Did you test this against fstests generic/556?  it checks all sorts of
common pitfalls and corner-cases in case-insensitive filesystems.

> --- /dev/null
> +++ b/Documentation/filesystems/bcachefs/casefolding.rst
> @@ -0,0 +1,73 @@
> +.. SPDX-License-Identifier: GPL-2.0
> +
> +Casefolding
> +===========
> +
> +bcachefs has support for case-insensitive file and directory
> +lookups using the regular `chattr +F` (`S_CASEFOLD`, `FS_CASEFOLD_FL`)
> +casefolding attributes.
> +
> +The main usecase for casefolding is compatibility with software written
> +against other filesystems that rely on casefolded lookups
> +(eg.
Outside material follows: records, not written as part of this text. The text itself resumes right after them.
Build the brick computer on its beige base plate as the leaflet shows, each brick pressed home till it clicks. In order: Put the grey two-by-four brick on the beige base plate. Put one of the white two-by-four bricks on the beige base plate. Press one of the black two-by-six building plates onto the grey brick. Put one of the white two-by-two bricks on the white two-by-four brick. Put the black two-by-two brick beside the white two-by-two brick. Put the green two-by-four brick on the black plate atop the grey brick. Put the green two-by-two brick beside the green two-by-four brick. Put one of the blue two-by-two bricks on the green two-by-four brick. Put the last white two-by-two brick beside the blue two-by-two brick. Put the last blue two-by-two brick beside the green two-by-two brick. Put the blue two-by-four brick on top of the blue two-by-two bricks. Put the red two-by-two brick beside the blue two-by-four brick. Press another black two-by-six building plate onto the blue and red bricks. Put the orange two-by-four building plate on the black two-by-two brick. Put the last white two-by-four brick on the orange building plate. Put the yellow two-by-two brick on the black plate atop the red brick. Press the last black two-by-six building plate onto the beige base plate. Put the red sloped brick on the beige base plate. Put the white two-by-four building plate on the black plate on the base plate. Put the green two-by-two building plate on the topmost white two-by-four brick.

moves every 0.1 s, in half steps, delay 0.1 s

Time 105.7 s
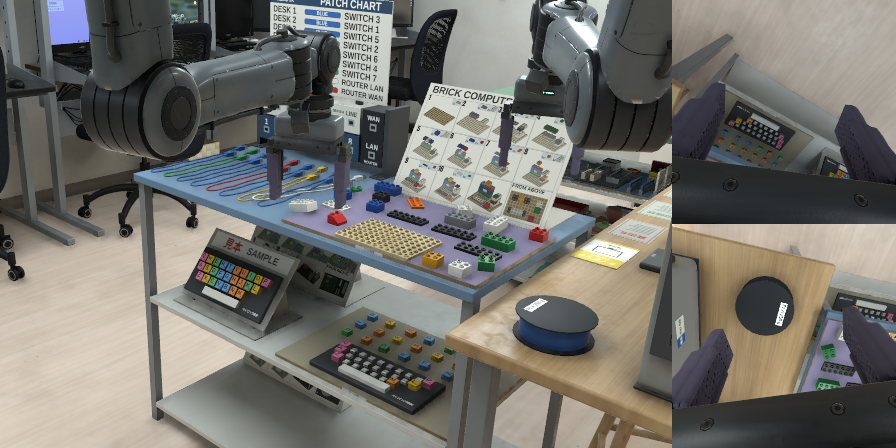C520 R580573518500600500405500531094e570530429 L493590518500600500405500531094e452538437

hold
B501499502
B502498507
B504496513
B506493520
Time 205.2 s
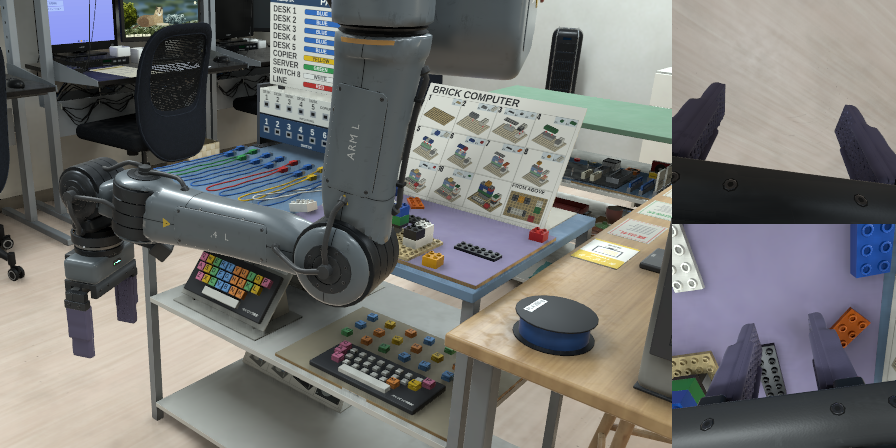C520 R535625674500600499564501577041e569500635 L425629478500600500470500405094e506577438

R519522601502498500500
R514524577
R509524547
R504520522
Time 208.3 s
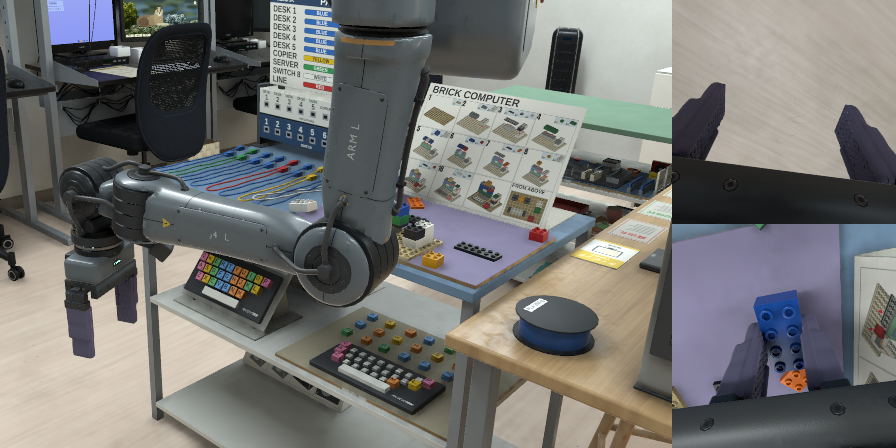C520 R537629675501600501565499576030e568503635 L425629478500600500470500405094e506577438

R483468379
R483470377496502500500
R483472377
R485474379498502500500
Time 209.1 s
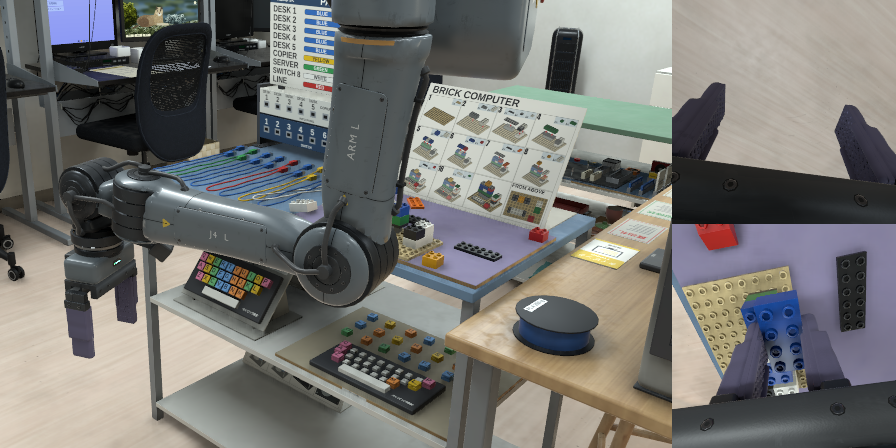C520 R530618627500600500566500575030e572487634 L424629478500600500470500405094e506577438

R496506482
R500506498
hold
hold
NTFS and Wine/Proton).
> +Taking advantage of file-system level casefolding can lead to great
> +loading time gains in many applications and games.
> +
> +Casefolding support requires a kernel with the `CONFIG_UNICODE` enabled.
> +Once a directory has been flagged for casefolding, a feature bit
> +is enabled on the superblock which marks the filesystem as using
> +casefolding.
> +When the feature bit for casefolding is enabled, it is no longer possible
> +to mount that filesystem on kernels without `CONFIG_UNICODE` enabled.
> +
> +On the lookup/query side: casefolding is implemented by allocating a new
> +string of `BCH_NAME_MAX` length using the `utf8_casefold` function to
> +casefold the query string.
> +
> +On the dirent side: casefolding is implemented by ensuring the `bkey`'s
> +hash is made from the casefolded string and storing the cached casefolded
> +name with the regular name in the dirent.
> +
> +The structure looks like this:
> +
> +Regular:    [dirent data][regular name][nul][nul]...
> +Casefolded: [dirent data][reg len][cf len][regular name][casefolded name][nul][nul]...
> +
> +(Do note, the number of `NUL`s here is merely for illustration, they count can vary
> + per-key, and they may not even be present if the key is aligned to `sizeof(u64)`.)
> +
> +This is efficient as it means that for all file lookups that require casefolding,
> +it has identical performance to a regular lookup:
> +a hash comparison and a `memcmp` of the name.
> +
> +Rationale
> +---------
> +
> +Several designs were considered for this system:
> +One was to introduce a dirent_v2, however that would be painful especially as
> +the hash system only has support for a single key type. This would also need
> +`BCH_NAME_MAX` to change between versions, and a new feature bit.
> +
> +Another option was to store without the two lengths, and just take the length of
> +the regular name and casefolded name contiguously / 2 as the length. This would
> +assume that the regular length == casefolded length, but that could potentially
> +not be true, if the uppercase unicode glyph had a different UTF-8 encoding than
> +the lowercase unicode glyph.

Why do you want to store the casefolded name?  In ext4, we just store
the case-exact name that was created, and do a code-point by code-point
comparison with the name under lookup through utf8_strncasecmp, which is
optimized to compare two not casefolded strings.  We just modify the
filename hash to be case-insensitive, so we know which dirent to look
for during lookup.  Finally, we use d_compare/d_hash to leverage the
dcache into finding negative dentries.

Sure, if you have both, dirent and dentry->d_name casefolded, then it is
just a regular memcmp, but at least you don't have to change the disk
format and your implementation becomes simpler.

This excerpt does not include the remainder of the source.